Ginko Smart Portal

Privacy Policy

  1. Interpretation

    1. In these terms and conditions:

      • “The Company” means the entity stated in the Application for Credit and any related body corporate as defined in the Corporations Act 2001 (Cth) and its successors and assigns.
      • “Client” means the entity stated in the Application for Credit, its successors and assigns and any other person offering to contract with the Company on these terms and conditions and including, where such person is acting in the course of employment, such person’s employer.
  2. Agents

    1. The Company shall be at liberty to retain any of its authorised agents or any other entity it sees fit and at the sole discretion of the Company to carry out work on behalf of the Client and the Client consents to disclosure of information about the Client or its contacts to these agents.

  3. Risk

    1. Risk in all goods supplied by the Company passes to the client at the time that the Client or its nominated agent collects the goods, or if the Company elects to post or arrange delivery of the goods immediately at the time the goods leave the Company’s premises. It is the Client’s responsibility to ensure these goods are insured and covered for their time in transit.

    2. Risk shall at all times thereafter remain with the Client unless the Company retakes possession of the goods in accordance with clause 4 of this Agreement.

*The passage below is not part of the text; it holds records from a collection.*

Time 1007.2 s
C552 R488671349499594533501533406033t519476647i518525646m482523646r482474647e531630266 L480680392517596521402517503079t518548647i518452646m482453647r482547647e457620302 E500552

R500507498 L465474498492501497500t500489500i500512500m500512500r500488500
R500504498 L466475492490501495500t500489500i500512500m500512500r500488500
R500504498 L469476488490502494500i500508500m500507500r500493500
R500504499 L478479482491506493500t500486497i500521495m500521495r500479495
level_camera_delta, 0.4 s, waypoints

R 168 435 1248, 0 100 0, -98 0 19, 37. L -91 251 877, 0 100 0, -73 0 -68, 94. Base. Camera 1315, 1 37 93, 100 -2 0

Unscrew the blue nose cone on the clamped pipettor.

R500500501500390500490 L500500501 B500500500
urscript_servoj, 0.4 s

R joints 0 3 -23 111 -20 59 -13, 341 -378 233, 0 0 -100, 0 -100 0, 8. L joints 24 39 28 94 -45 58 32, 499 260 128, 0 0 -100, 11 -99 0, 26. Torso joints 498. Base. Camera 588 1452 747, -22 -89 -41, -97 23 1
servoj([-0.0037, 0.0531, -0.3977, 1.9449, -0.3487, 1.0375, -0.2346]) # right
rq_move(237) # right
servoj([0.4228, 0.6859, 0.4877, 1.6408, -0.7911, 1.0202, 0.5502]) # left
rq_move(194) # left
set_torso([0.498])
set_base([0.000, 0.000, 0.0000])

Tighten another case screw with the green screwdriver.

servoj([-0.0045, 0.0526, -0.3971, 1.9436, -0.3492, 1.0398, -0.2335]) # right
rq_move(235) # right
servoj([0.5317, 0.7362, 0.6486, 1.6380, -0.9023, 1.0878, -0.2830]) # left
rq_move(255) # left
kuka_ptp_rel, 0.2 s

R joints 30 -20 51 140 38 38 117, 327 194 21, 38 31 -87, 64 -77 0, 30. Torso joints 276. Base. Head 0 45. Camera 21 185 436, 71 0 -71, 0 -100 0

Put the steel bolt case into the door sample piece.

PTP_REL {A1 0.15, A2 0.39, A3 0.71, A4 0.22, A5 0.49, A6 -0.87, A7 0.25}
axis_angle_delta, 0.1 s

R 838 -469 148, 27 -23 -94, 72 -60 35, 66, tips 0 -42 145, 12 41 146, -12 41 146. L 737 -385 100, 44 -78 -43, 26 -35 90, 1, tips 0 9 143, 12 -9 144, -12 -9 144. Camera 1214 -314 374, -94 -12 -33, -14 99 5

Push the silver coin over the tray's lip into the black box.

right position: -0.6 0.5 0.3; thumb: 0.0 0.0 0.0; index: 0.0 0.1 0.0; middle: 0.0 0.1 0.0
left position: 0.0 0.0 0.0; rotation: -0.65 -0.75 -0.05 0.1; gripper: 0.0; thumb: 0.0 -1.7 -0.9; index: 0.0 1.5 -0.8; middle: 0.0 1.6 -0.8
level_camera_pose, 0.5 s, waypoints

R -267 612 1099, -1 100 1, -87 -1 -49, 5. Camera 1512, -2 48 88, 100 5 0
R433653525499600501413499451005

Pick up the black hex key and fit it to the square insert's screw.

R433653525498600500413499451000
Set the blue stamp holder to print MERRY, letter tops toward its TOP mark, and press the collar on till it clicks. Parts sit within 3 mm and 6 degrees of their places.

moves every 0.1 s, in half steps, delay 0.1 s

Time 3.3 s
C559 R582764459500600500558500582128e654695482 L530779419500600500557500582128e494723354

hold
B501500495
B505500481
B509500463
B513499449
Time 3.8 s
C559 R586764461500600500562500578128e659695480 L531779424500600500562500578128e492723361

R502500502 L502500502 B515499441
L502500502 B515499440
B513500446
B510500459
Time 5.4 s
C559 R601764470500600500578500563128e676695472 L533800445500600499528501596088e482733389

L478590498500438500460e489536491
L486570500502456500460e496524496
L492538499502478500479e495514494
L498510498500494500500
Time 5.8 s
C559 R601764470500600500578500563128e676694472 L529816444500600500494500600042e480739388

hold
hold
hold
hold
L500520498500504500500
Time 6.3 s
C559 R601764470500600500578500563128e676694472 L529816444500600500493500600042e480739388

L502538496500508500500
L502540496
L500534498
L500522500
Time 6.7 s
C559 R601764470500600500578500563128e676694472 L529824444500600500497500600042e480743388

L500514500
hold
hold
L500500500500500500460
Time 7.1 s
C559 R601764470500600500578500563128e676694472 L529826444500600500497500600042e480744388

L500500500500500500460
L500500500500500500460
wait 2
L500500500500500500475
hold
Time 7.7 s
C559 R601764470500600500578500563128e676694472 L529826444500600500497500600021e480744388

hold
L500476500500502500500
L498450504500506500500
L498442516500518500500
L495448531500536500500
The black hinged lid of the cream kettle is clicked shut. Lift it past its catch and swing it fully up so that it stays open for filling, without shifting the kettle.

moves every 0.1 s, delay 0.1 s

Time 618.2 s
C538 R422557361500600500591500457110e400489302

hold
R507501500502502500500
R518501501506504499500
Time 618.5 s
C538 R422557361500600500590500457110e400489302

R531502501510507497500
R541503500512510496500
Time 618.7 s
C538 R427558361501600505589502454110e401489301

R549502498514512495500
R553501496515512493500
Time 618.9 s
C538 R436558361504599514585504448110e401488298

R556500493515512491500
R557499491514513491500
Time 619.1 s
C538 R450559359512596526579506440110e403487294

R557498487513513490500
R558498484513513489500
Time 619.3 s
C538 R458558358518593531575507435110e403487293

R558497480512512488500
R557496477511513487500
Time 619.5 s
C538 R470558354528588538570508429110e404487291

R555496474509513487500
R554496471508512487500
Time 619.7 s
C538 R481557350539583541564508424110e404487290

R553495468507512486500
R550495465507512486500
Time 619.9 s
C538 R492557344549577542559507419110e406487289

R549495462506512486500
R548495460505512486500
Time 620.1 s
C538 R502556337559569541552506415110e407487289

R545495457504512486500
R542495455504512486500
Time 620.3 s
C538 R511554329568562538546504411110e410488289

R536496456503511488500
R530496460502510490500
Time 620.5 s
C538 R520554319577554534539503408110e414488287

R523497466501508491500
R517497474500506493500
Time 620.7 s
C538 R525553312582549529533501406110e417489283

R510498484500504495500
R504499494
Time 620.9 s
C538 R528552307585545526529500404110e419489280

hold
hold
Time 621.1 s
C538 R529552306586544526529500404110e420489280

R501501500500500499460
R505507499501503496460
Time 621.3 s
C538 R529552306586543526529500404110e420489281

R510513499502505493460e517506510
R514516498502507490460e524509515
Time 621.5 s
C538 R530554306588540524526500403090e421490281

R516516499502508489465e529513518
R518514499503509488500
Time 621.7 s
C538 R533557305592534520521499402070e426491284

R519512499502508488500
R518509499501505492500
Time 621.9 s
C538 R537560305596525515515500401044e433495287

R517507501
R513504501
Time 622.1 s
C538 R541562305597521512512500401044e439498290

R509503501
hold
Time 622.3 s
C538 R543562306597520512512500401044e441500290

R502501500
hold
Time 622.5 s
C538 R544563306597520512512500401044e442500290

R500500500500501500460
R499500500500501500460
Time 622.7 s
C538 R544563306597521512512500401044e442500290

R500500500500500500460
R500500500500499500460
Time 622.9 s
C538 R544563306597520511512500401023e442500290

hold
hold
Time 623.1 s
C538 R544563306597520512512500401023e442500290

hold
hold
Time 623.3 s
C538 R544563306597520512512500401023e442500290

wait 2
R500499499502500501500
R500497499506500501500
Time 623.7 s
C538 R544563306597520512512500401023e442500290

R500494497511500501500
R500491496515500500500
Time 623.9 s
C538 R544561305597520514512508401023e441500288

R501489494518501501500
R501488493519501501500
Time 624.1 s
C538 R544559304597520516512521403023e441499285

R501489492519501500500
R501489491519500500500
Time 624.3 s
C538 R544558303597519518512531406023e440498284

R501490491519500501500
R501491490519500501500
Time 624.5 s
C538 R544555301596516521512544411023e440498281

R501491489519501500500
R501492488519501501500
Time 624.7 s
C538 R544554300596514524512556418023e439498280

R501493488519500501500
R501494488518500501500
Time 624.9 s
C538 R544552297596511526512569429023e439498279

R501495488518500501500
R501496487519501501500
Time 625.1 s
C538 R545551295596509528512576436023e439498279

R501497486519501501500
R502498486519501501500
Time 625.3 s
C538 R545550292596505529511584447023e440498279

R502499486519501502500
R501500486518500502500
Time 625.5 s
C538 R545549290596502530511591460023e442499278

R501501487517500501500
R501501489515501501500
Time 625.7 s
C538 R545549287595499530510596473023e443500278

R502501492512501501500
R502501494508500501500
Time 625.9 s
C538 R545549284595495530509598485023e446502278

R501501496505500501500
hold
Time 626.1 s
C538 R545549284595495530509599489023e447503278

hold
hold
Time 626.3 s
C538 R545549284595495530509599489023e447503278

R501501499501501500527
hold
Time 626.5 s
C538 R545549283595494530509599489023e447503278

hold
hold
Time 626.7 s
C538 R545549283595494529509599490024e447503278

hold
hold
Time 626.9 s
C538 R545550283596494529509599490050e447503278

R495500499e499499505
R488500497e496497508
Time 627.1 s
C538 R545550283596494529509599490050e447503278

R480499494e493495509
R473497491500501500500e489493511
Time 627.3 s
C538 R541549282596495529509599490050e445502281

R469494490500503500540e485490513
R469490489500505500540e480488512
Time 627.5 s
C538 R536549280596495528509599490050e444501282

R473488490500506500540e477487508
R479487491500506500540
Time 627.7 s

    3. The Company will not be responsible for any delay in delivery of any goods, where any such delay occurs the Company may deliver the goods at any subsequent time and the Client must accept and pay for them in accordance with this Agreement.

  4. Title of Property

    1. In relation to goods supplied to the Client, ownership and property in the goods vests absolutely with the Company and does not pass to the Client UNTIL the Client:

      • Pays for the goods in full; and
      • Pays in full all other monies owing or unpaid by the Client to the Company including monies in respect of goods previously or subsequently supplied to the Client by the Company and all monies owing in accordance with this Agreement.
    2. In relation to goods supplied to the Client for which payment in full has not been received:

      • The relationship between the Client and the Company shall be fiduciary;
      • The Client will hold those goods as bailee for the Company;
      • Where the Client sells those goods, the Client does so as fiduciary agent of the Company;
      • When new goods or objects are formed with the Company’s goods into other products or the goods are affixed to other objects, the Company will be given full ownership of such new goods or objects;
      • Where the goods are disposed of, the monies resulting from the disposal and all other proceeds received in respect of the goods, including insurance proceeds will be kept separately in trust for the Company;
      • The Client may only dispose of the goods in the ordinary course of its business on commercially reasonable terms;
      • The Client undertakes that until it delivers the goods to a third party, it will store the goods on its premises separately from its own goods, or those of any other person, and in a manner which makes the goods readily identifiable as the Company’s goods
    3. To protect its security interest in goods supplied to the Client until payment in full is received, the Company may choose to register this Agreement under the Personal Property Securites Act 2009 and the Client agrees to do all things necessary to facilitate such registration.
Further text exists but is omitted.